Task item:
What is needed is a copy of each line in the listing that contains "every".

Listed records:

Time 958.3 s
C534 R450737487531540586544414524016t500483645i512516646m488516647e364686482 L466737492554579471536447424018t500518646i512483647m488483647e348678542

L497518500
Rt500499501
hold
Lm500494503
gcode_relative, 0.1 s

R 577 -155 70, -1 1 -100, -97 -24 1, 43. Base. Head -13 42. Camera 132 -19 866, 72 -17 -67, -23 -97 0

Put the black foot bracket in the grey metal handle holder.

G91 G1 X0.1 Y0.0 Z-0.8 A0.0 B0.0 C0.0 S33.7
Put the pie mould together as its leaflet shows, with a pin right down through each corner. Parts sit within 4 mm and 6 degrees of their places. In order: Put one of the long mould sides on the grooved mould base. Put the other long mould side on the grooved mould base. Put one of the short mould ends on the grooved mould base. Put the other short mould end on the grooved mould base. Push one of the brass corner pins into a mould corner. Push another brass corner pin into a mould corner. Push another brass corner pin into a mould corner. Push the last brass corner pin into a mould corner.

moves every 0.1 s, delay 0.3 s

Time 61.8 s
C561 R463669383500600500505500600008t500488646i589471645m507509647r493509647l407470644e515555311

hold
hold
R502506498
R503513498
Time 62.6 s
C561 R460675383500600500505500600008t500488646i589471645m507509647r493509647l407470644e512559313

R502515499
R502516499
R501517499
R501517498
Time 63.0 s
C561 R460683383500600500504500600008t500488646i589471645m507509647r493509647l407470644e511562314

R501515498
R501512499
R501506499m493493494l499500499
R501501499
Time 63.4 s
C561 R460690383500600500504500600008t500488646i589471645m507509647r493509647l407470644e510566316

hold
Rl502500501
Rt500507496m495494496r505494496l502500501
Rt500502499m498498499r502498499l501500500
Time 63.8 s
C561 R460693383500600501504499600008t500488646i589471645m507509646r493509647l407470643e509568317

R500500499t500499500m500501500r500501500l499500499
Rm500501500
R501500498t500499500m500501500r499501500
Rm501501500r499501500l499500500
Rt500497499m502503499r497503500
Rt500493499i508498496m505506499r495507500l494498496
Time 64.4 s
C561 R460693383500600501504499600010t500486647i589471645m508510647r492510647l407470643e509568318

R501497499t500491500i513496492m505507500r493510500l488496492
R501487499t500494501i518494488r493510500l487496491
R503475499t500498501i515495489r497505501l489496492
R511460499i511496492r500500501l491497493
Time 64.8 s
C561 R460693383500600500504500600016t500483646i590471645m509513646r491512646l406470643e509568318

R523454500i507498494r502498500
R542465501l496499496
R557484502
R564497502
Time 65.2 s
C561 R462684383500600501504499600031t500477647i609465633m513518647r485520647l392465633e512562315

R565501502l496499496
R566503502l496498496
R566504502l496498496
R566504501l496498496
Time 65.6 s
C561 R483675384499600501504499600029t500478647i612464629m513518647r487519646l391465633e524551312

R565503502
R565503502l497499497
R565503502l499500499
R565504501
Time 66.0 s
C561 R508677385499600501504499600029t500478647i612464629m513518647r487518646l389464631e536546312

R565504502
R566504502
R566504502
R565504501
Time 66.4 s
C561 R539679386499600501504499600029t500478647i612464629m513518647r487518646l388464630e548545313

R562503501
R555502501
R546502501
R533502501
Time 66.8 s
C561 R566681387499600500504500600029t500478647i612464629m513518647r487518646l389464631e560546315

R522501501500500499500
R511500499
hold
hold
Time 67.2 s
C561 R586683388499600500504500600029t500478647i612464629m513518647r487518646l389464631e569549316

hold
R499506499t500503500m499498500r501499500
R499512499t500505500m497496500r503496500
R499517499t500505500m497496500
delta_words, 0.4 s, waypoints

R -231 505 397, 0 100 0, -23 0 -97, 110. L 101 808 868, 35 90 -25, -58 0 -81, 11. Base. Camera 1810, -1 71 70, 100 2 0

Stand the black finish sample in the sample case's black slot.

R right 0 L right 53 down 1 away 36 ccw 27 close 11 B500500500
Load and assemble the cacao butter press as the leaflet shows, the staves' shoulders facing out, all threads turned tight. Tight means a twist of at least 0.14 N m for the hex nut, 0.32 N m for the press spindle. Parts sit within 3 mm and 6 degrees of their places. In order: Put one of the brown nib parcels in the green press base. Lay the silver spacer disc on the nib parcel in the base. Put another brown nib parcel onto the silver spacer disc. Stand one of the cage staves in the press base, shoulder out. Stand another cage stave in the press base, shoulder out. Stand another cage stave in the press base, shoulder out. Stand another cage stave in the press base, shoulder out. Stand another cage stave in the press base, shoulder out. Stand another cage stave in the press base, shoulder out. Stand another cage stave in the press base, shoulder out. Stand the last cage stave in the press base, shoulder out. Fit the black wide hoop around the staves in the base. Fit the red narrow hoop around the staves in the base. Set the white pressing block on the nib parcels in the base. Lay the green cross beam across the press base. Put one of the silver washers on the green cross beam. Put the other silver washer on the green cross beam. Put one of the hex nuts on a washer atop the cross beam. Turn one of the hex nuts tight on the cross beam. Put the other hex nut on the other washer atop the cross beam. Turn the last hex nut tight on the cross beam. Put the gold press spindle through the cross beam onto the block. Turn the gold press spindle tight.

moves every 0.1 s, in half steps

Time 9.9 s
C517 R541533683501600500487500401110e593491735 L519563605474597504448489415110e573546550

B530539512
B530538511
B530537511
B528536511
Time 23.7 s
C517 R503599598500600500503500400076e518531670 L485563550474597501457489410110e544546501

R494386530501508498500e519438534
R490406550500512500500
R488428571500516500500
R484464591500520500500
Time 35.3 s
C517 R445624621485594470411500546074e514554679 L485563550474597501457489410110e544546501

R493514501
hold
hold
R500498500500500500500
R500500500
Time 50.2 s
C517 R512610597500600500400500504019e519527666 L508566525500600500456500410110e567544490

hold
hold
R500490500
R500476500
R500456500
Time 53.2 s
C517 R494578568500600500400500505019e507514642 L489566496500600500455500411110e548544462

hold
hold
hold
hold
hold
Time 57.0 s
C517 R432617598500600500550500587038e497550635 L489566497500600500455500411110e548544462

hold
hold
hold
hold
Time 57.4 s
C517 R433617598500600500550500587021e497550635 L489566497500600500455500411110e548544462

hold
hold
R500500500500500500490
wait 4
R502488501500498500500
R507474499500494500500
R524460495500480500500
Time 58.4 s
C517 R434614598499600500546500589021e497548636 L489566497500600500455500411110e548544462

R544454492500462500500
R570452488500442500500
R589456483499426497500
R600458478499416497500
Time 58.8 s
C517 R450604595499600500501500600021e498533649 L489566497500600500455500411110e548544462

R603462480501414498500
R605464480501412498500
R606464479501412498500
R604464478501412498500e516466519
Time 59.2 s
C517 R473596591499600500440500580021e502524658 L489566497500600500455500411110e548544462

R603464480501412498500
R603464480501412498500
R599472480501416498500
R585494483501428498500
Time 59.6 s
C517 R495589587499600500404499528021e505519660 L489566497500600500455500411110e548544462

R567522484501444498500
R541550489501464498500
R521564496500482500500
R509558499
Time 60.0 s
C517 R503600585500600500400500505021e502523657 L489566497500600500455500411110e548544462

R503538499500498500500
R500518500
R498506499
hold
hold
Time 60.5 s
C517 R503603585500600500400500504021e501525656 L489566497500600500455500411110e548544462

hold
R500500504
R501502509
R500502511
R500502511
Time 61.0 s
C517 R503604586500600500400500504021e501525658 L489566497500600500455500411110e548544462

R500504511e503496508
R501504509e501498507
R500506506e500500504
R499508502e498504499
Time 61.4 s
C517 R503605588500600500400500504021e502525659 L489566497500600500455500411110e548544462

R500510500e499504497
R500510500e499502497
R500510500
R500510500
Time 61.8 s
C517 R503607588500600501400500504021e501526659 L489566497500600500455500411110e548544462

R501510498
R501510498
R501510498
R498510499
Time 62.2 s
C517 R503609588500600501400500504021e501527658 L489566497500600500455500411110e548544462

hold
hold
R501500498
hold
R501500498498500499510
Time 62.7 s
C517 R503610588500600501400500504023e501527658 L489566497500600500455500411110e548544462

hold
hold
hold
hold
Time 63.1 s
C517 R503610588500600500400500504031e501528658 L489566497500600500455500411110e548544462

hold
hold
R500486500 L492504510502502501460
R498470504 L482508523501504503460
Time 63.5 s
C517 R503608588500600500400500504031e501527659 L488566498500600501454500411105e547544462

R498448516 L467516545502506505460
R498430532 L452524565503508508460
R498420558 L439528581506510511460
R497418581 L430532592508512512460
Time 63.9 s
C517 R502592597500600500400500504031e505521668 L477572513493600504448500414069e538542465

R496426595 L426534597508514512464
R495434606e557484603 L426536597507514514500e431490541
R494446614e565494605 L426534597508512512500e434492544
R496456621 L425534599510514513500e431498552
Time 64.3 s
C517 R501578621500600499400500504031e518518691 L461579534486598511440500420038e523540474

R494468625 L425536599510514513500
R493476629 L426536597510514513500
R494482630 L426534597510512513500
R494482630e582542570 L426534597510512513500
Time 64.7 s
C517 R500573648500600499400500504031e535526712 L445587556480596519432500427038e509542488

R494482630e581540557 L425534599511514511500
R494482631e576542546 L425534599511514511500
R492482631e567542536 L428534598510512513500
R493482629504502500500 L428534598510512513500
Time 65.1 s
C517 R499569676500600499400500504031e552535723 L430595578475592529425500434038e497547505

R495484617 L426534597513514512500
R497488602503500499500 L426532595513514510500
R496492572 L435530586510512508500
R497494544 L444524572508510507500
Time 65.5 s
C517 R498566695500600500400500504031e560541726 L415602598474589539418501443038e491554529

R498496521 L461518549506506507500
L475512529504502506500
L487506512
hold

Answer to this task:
moves every 0.1 s, delay 0.3 s
moves every 0.1 s, in half steps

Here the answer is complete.